The first couple duo of global banjo artistry and folk eclecticism co-bill a family effort.
You know BELA FLECK already. Master of the banjo. 13-time Grammy-winner. Conqueror of jazz, classical, bluegrass, progressive and world music. Teacher, student and all-around guru of his instrument.
You likely know ABIGAIL WASHBURN already, too. Wizard of clawhammer banjo, collaborator extrordinaire with old-time music maestros Uncle Earl, with John Paul Jones, The Duhks and many more, world traveler, producer and playwright. A musical force to be reckoned with on all fronts.
Bela Fleck & Abigail Washburn will play in Athens at the UGA Performing Arts Center on Weds., March 22nd. Show Info.
The team of Fleck and Washburn’s first musical collaboration was in an unconventional string quartet comprised of two banjos, cello and violin and called The Sparrow Quartet, which they followed up with some touring as a duo.
After joining in holy matrimony, they put out an amazing self-titled disc n 2014, which went on to garner a Grammy nomination for Best Folk Album. The album avoids self-indulgence and instead delivers 11 concise, thrilling tracks of intricate stringed conversation, dazzling ad-libbed jazz, cultural wanderlust and even a little blues. Washburn’s intense, fiercely emotional vocals soar over these arrangements with a marvelous confidence, full of honey and vinegar. By the time it’s over, you’ll be dazzled by the sheer craft and creativity within.
Alive and in constant motion, the banjo duo discourse provides a wondrously open backdrop for Washburn’s vocals. It takes some doing to revitalize a warhorse like “I’ve Been Working On The Railroad,” but Washburn does it. She emphasizes the work-song cadence while glancing gently at the blues, and at the same time somehow conjures a wide-eyed sense of wanderlust – a feeling ported directly from that long-gone age when the railroad inspired reverence.
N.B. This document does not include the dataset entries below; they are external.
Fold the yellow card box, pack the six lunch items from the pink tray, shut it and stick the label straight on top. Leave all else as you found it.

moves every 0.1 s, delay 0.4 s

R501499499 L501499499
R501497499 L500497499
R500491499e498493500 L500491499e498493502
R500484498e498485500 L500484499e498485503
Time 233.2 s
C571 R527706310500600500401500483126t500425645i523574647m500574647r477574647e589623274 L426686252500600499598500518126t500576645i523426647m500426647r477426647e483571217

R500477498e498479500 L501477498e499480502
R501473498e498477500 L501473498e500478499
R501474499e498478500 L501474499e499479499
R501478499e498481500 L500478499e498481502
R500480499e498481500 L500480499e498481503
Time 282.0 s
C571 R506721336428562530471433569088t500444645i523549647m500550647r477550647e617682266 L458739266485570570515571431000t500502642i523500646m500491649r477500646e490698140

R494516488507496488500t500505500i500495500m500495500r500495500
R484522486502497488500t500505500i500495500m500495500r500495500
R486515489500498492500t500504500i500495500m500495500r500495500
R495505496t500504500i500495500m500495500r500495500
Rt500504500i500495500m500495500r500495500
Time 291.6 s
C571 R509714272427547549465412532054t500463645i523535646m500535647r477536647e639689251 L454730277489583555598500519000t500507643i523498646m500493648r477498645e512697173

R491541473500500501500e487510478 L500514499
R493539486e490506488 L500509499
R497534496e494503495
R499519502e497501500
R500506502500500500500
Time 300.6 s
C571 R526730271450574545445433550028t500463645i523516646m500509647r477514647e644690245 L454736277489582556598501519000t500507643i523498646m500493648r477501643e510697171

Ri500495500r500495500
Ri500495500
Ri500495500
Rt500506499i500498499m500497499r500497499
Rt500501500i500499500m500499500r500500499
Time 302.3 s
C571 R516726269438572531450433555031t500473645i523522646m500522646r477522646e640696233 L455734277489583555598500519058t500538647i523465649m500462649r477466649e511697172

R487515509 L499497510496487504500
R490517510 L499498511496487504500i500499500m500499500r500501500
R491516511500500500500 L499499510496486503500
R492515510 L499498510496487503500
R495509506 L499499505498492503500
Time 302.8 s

She’s so uncontrived and uncomplicated and entirely believable, she could be from that era. She’s believable when singing in a more modern folk idiom, too: In Fleck’s dystopian “What’cha Gonna Do,” her voice asks a hypothetical question about an end-times scenario in which the “land goes into the water.” One minute she could be castigating corporate polluters, the next minute she sounds dismayed about humanity’s chances, and the next she’s singing with fierce yet intimate urgency, as if trying to rouse someone who’s been sleeping for too long. The material on this self-titled set, recorded shortly after the birth of the couple’s son Juno, covers an impressive range. There are wistful, singer-songwriterly originals (Washburn’s “Ride To You”) and old Appalachian classics (“Pretty Polly”), murder ballads and songs about the afterlife.